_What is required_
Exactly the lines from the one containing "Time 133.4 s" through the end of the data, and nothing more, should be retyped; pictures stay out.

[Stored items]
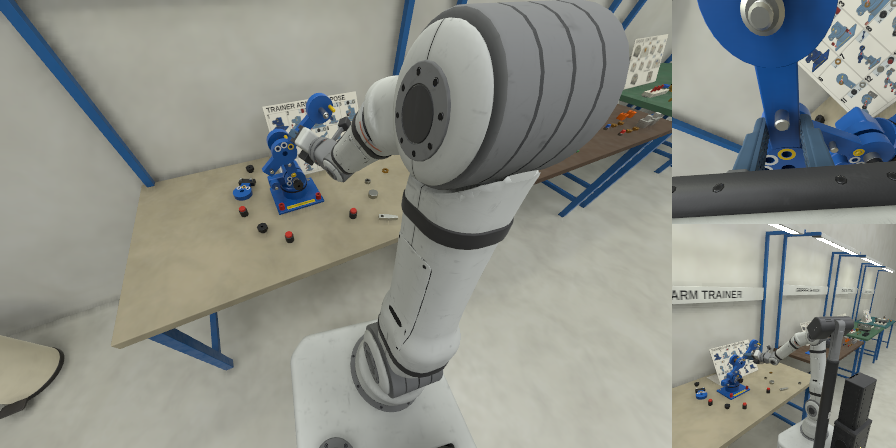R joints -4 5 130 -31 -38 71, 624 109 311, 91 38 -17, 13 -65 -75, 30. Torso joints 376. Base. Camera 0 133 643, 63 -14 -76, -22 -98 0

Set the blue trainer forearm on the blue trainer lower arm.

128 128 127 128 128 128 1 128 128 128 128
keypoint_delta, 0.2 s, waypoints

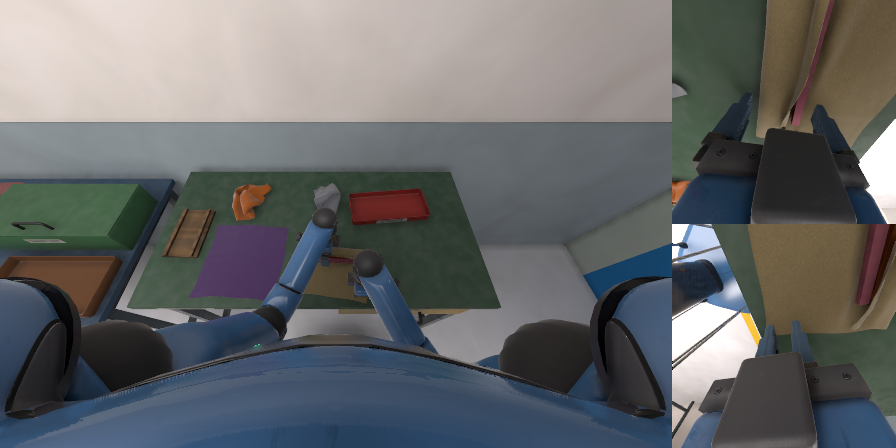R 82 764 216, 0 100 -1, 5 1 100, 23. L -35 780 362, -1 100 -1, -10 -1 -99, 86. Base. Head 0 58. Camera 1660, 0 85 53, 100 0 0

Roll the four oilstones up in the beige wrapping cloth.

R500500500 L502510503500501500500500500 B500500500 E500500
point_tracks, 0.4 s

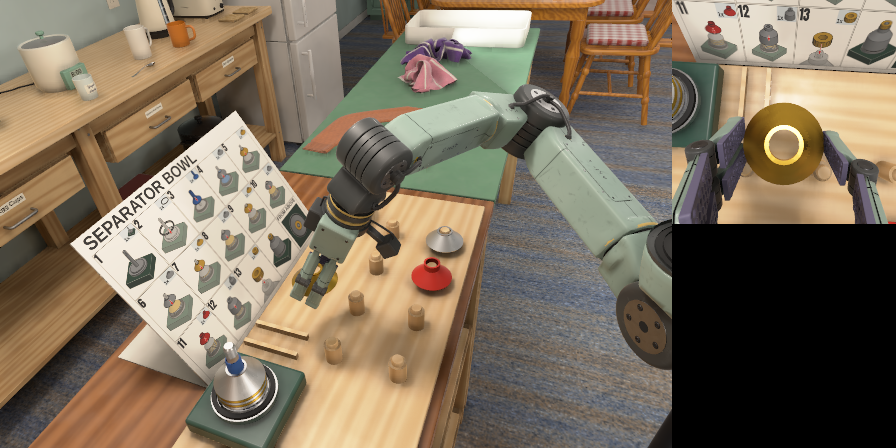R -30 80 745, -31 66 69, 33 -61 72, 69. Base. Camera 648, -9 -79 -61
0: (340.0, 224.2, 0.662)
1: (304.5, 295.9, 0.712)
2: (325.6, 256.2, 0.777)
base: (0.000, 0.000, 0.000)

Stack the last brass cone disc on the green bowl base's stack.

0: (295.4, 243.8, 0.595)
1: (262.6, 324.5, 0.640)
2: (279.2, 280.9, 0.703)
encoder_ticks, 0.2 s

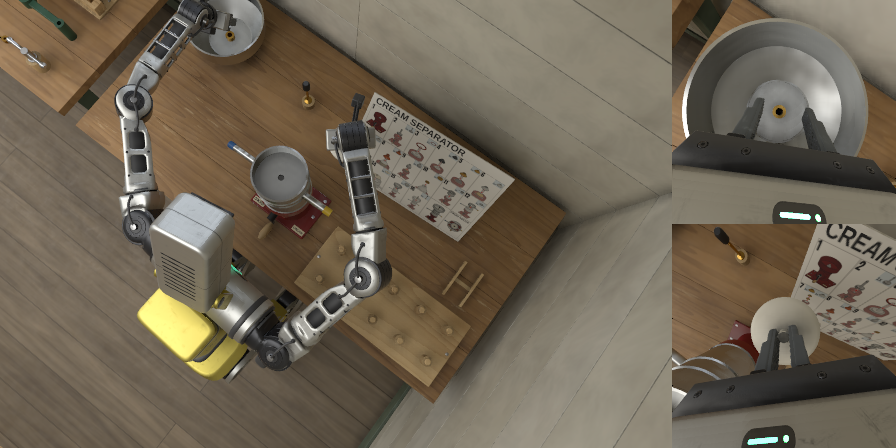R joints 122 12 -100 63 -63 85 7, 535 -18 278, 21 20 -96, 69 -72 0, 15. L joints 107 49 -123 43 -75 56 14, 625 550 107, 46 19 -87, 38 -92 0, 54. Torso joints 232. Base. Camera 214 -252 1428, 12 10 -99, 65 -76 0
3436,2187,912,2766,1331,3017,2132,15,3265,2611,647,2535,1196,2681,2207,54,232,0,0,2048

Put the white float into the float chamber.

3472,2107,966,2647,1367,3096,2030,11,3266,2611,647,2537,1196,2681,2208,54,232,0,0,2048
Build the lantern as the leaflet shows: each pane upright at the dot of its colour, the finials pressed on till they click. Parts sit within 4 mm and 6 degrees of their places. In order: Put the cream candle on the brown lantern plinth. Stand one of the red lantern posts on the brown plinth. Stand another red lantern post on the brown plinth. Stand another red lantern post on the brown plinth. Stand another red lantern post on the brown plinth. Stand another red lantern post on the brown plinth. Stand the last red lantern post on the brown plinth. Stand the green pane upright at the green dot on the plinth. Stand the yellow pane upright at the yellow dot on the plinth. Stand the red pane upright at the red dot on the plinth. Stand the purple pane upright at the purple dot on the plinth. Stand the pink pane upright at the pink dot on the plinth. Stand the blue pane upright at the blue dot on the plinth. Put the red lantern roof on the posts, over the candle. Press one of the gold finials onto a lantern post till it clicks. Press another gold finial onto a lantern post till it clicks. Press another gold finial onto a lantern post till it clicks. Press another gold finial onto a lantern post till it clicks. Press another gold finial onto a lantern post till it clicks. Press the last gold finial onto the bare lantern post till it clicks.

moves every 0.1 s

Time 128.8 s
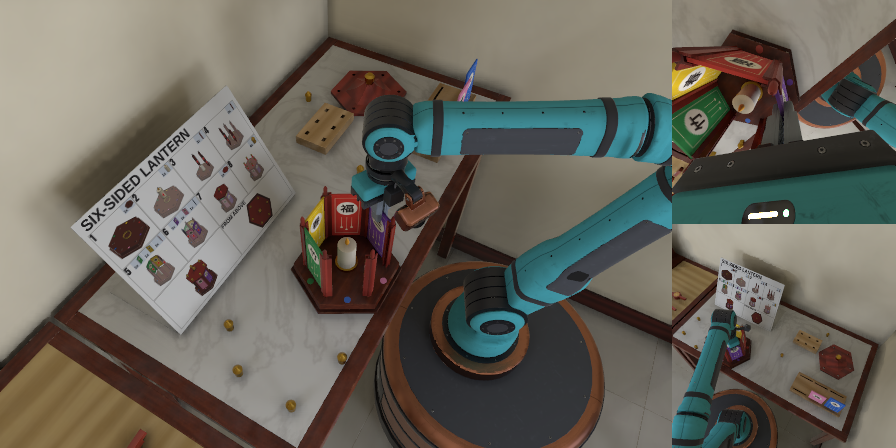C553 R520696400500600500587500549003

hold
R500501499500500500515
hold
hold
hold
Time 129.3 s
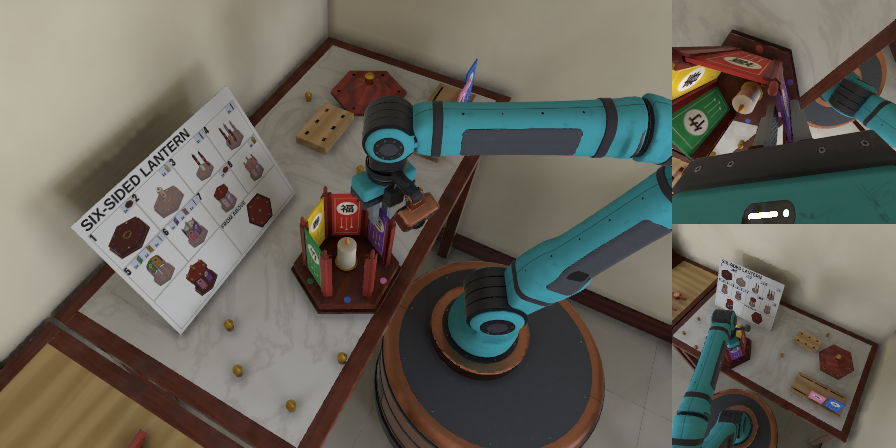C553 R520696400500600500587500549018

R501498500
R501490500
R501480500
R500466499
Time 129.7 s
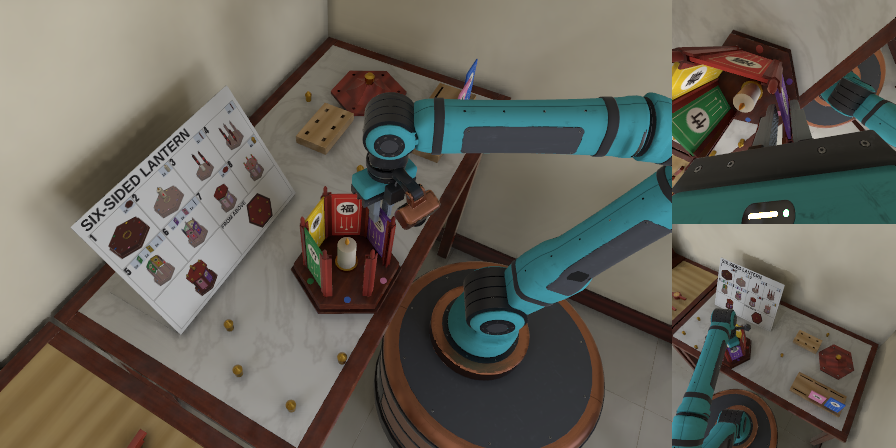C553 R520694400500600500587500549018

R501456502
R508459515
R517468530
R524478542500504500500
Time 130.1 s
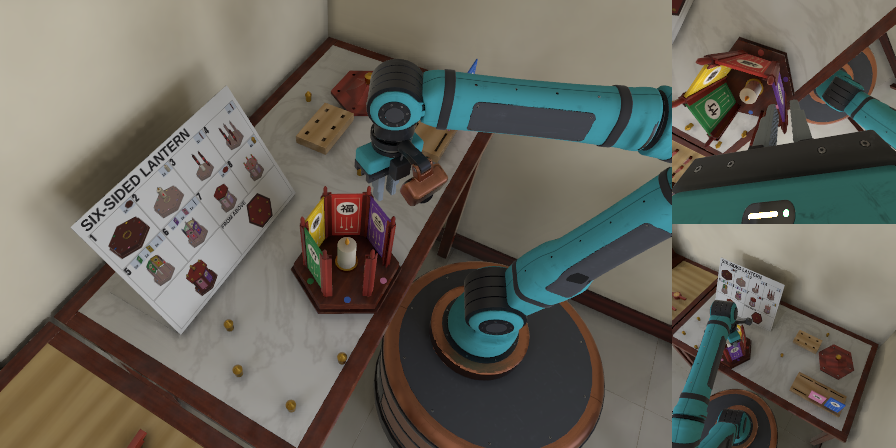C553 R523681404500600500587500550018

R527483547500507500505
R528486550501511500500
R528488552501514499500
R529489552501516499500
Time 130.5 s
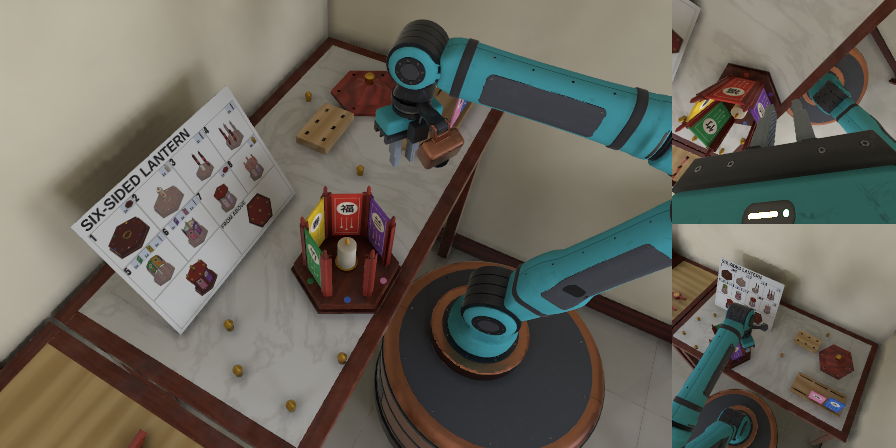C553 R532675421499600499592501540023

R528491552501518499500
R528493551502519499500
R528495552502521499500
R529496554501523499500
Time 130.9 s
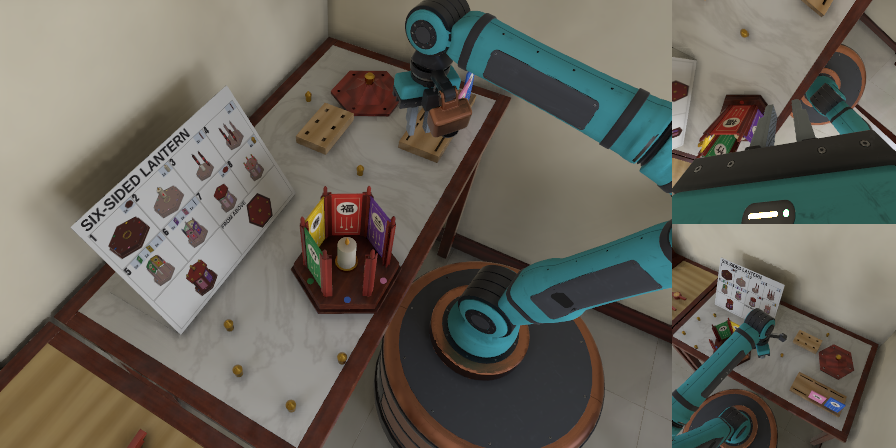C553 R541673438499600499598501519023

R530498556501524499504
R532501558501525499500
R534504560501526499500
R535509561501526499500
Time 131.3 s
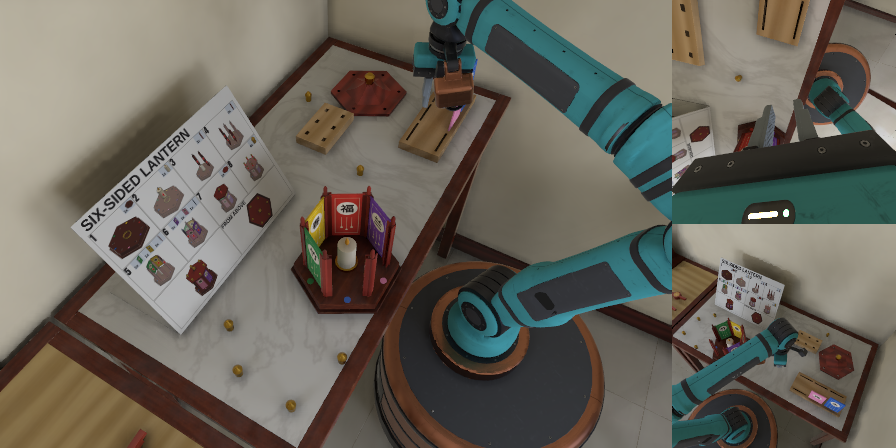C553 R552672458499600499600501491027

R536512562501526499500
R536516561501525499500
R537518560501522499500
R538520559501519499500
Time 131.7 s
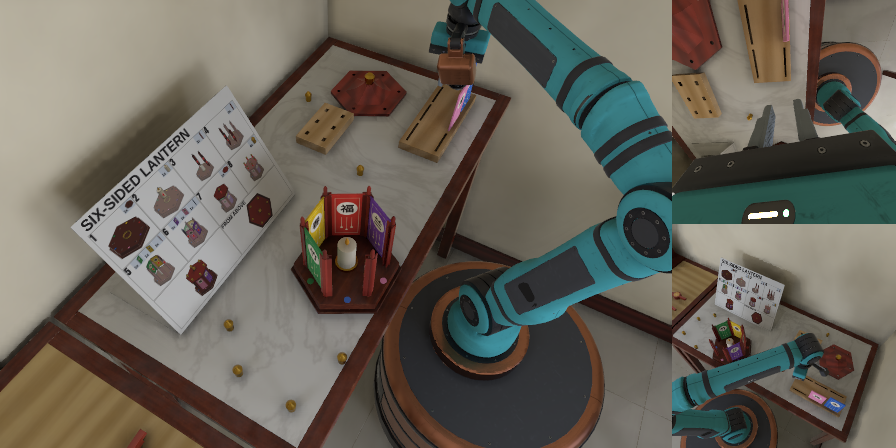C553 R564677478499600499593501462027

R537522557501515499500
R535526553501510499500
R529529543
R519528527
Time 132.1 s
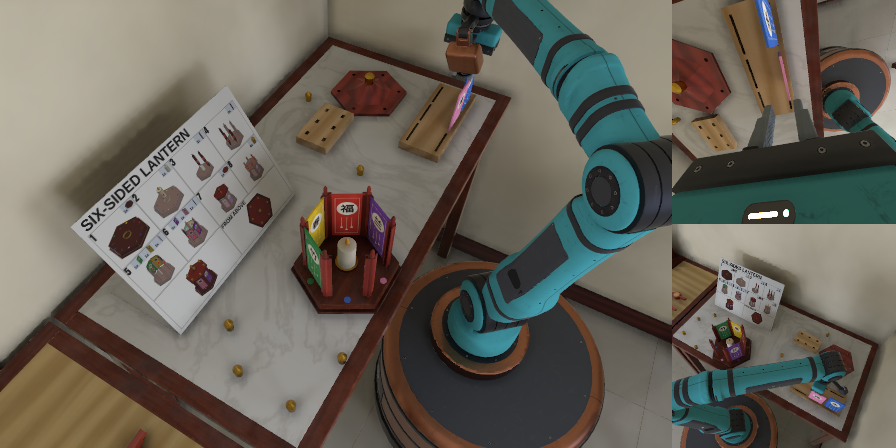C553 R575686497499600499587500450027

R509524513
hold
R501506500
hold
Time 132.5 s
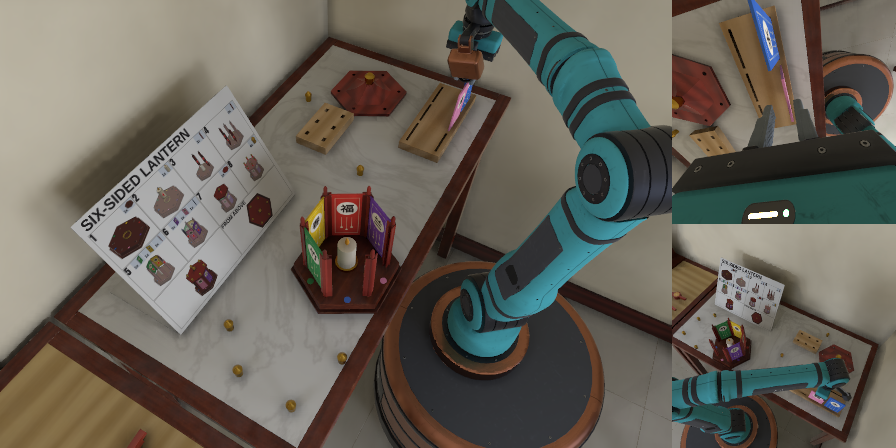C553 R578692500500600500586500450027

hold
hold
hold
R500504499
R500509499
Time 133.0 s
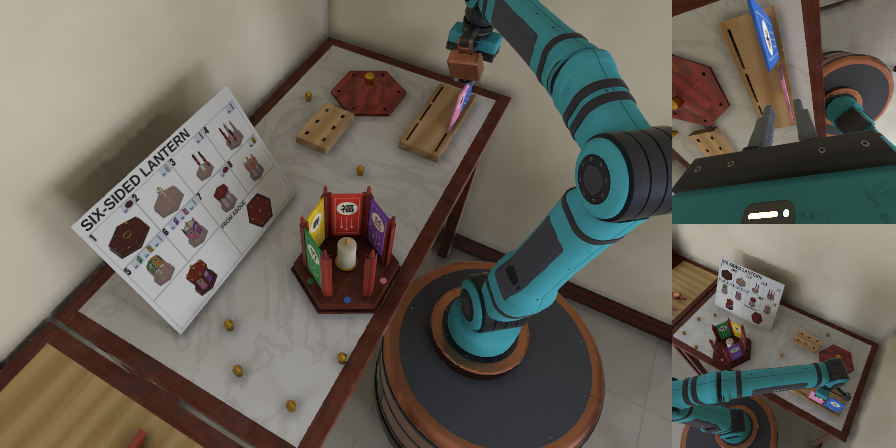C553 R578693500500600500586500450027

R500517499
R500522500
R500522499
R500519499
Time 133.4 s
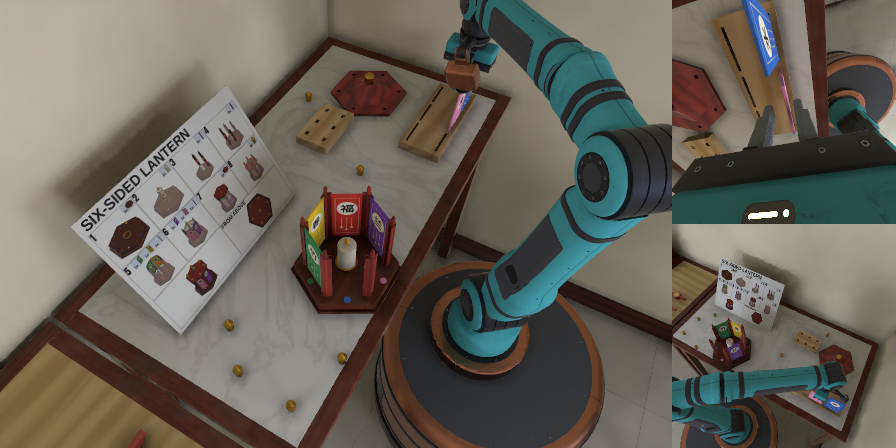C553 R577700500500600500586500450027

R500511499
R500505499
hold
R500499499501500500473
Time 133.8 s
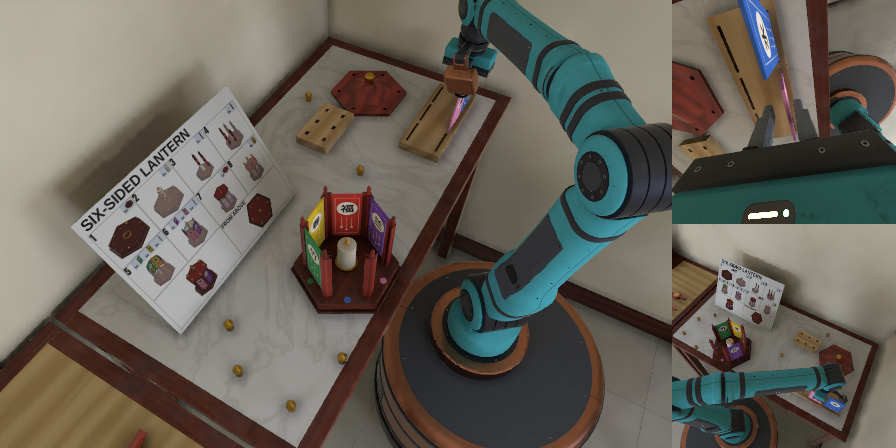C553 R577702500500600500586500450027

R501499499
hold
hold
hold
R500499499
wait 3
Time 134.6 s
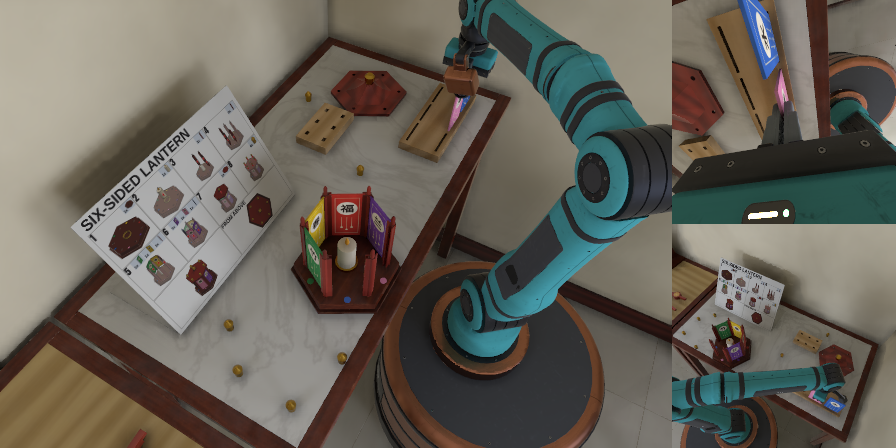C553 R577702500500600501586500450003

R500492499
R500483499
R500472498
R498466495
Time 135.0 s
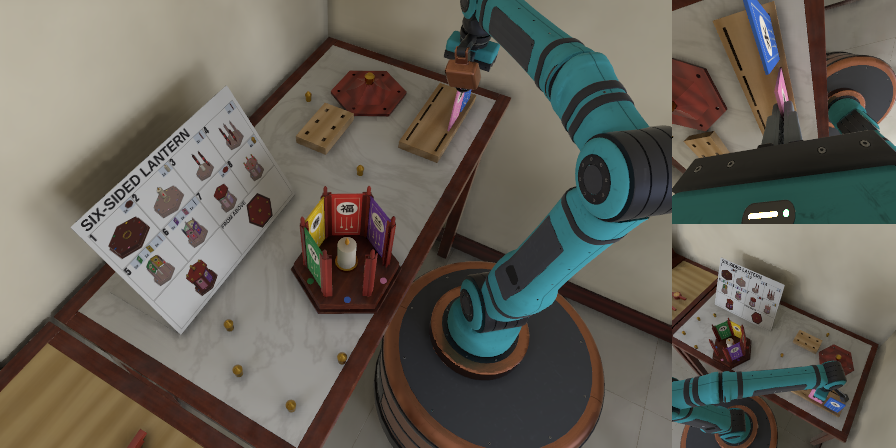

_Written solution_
Time 133.4 s
C553 R577700500500600500586500450027

R500511499
R500505499
hold
R500499499501500500473
Time 133.8 s
C553 R577702500500600500586500450027

R501499499
hold
hold
hold
R500499499
wait 3
Time 134.6 s
C553 R577702500500600501586500450003

R500492499
R500483499
R500472498
R498466495
Time 135.0 s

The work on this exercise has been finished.